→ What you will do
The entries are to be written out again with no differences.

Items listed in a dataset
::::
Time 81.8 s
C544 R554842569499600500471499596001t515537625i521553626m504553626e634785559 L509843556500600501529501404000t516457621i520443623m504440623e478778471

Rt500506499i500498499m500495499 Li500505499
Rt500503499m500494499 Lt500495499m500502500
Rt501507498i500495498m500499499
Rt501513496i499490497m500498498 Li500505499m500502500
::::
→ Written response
Time 81.8 s
C544 R554842569499600500471499596001t515537625i521553626m504553626e634785559 L509843556500600501529501404000t516457621i520443623m504440623e478778471

Rt500506499i500498499m500495499 Li500505499
Rt500503499m500494499 Lt500495499m500502500
Rt501507498i500495498m500499499
Rt501513496i499490497m500498498 Li500505499m500502500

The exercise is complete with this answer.